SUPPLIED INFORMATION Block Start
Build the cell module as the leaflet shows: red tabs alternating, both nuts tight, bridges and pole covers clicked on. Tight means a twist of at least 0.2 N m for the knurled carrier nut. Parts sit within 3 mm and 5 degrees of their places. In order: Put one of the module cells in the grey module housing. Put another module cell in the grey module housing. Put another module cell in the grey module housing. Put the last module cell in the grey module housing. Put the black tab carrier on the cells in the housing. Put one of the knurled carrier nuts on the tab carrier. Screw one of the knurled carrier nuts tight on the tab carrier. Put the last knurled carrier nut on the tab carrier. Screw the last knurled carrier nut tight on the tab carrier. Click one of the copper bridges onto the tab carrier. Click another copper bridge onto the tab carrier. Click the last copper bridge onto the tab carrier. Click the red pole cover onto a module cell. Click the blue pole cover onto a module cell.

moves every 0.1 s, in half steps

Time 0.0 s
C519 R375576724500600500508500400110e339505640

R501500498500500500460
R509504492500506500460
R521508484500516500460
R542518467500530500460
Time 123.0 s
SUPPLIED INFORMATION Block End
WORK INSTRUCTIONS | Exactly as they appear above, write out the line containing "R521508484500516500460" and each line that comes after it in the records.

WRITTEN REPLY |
R521508484500516500460
R542518467500530500460
Time 123.0 s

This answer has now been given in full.